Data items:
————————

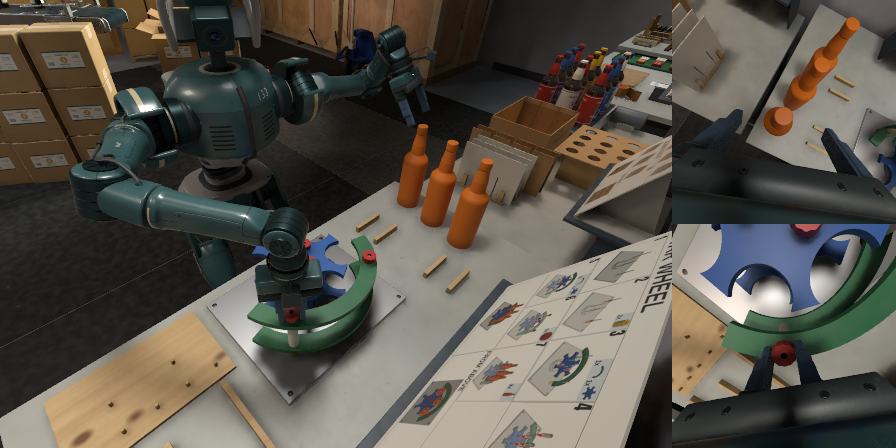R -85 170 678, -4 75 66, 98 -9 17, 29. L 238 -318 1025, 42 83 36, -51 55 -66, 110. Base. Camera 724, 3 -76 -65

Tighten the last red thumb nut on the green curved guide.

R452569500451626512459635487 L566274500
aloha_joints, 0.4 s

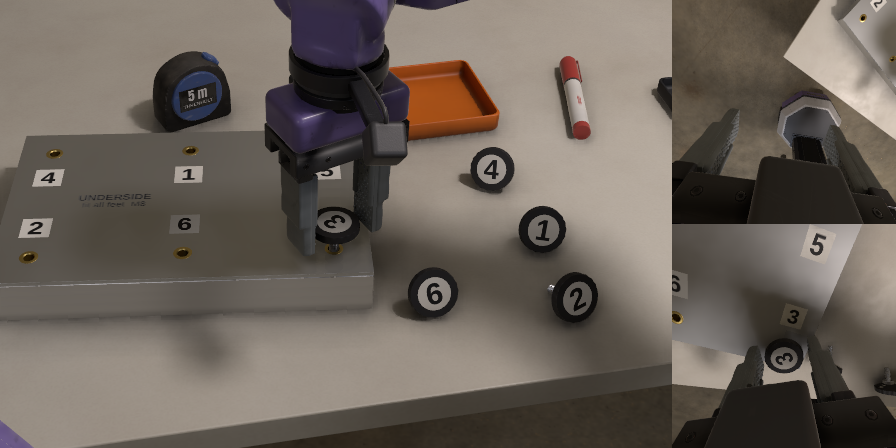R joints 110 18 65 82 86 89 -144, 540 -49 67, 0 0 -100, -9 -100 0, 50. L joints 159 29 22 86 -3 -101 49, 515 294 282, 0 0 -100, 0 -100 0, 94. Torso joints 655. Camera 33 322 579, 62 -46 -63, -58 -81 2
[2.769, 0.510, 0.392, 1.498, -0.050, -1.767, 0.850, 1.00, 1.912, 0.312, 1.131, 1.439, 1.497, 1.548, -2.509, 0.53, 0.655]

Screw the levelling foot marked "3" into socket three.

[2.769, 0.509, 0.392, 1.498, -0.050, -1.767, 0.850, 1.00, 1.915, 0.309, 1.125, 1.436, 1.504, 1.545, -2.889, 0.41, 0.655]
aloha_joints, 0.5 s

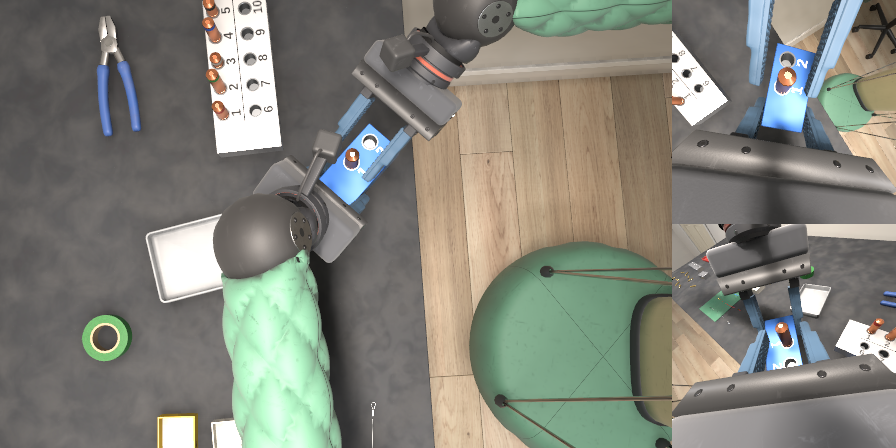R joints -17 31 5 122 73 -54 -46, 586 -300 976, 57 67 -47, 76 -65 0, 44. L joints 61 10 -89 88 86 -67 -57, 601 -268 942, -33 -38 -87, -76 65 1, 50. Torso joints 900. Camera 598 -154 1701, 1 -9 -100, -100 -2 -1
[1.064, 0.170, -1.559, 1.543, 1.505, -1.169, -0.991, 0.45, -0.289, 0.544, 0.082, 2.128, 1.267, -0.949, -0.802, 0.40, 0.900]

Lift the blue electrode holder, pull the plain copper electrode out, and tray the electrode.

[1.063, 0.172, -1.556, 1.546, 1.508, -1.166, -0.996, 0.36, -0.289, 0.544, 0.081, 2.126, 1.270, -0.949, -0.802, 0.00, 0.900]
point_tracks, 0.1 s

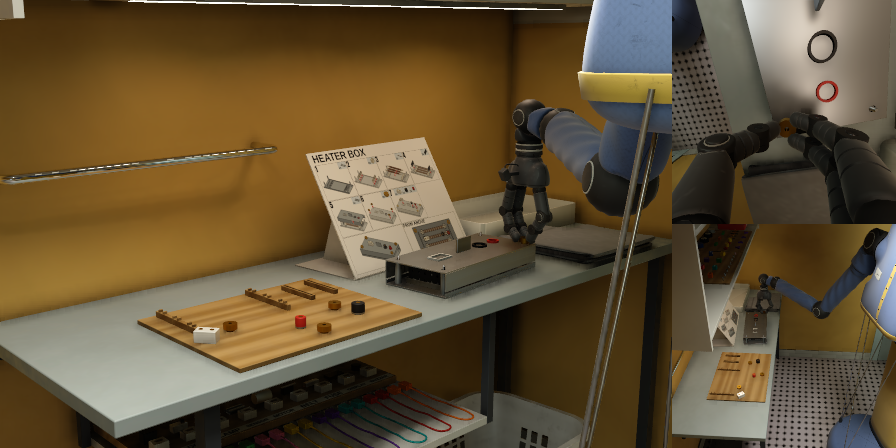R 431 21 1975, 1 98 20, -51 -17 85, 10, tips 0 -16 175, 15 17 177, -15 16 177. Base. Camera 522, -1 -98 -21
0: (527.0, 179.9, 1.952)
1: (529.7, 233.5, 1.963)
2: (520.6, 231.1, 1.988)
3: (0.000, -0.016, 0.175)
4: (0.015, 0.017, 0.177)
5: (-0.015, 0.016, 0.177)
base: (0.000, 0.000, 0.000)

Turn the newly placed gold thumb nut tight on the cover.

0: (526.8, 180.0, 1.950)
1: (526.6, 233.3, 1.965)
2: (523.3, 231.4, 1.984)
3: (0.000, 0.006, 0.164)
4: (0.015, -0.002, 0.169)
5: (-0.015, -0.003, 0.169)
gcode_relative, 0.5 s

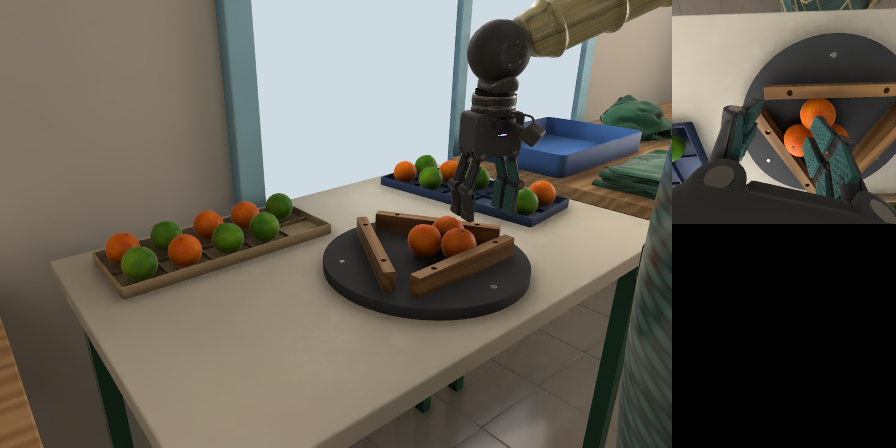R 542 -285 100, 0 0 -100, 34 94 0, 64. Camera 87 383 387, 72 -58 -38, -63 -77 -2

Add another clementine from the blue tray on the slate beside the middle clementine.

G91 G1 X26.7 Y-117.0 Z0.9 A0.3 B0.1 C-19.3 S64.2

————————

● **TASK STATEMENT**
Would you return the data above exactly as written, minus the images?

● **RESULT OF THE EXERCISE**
R -85 170 678, -4 75 66, 98 -9 17, 29. L 238 -318 1025, 42 83 36, -51 55 -66, 110. Base. Camera 724, 3 -76 -65

Tighten the last red thumb nut on the green curved guide.

R452569500451626512459635487 L566274500
aloha_joints, 0.4 s

R joints 110 18 65 82 86 89 -144, 540 -49 67, 0 0 -100, -9 -100 0, 50. L joints 159 29 22 86 -3 -101 49, 515 294 282, 0 0 -100, 0 -100 0, 94. Torso joints 655. Camera 33 322 579, 62 -46 -63, -58 -81 2
[2.769, 0.510, 0.392, 1.498, -0.050, -1.767, 0.850, 1.00, 1.912, 0.312, 1.131, 1.439, 1.497, 1.548, -2.509, 0.53, 0.655]

Screw the levelling foot marked "3" into socket three.

[2.769, 0.509, 0.392, 1.498, -0.050, -1.767, 0.850, 1.00, 1.915, 0.309, 1.125, 1.436, 1.504, 1.545, -2.889, 0.41, 0.655]
aloha_joints, 0.5 s

R joints -17 31 5 122 73 -54 -46, 586 -300 976, 57 67 -47, 76 -65 0, 44. L joints 61 10 -89 88 86 -67 -57, 601 -268 942, -33 -38 -87, -76 65 1, 50. Torso joints 900. Camera 598 -154 1701, 1 -9 -100, -100 -2 -1
[1.064, 0.170, -1.559, 1.543, 1.505, -1.169, -0.991, 0.45, -0.289, 0.544, 0.082, 2.128, 1.267, -0.949, -0.802, 0.40, 0.900]

Lift the blue electrode holder, pull the plain copper electrode out, and tray the electrode.

[1.063, 0.172, -1.556, 1.546, 1.508, -1.166, -0.996, 0.36, -0.289, 0.544, 0.081, 2.126, 1.270, -0.949, -0.802, 0.00, 0.900]
point_tracks, 0.1 s

R 431 21 1975, 1 98 20, -51 -17 85, 10, tips 0 -16 175, 15 17 177, -15 16 177. Base. Camera 522, -1 -98 -21
0: (527.0, 179.9, 1.952)
1: (529.7, 233.5, 1.963)
2: (520.6, 231.1, 1.988)
3: (0.000, -0.016, 0.175)
4: (0.015, 0.017, 0.177)
5: (-0.015, 0.016, 0.177)
base: (0.000, 0.000, 0.000)

Turn the newly placed gold thumb nut tight on the cover.

0: (526.8, 180.0, 1.950)
1: (526.6, 233.3, 1.965)
2: (523.3, 231.4, 1.984)
3: (0.000, 0.006, 0.164)
4: (0.015, -0.002, 0.169)
5: (-0.015, -0.003, 0.169)
gcode_relative, 0.5 s

R 542 -285 100, 0 0 -100, 34 94 0, 64. Camera 87 383 387, 72 -58 -38, -63 -77 -2

Add another clementine from the blue tray on the slate beside the middle clementine.

G91 G1 X26.7 Y-117.0 Z0.9 A0.3 B0.1 C-19.3 S64.2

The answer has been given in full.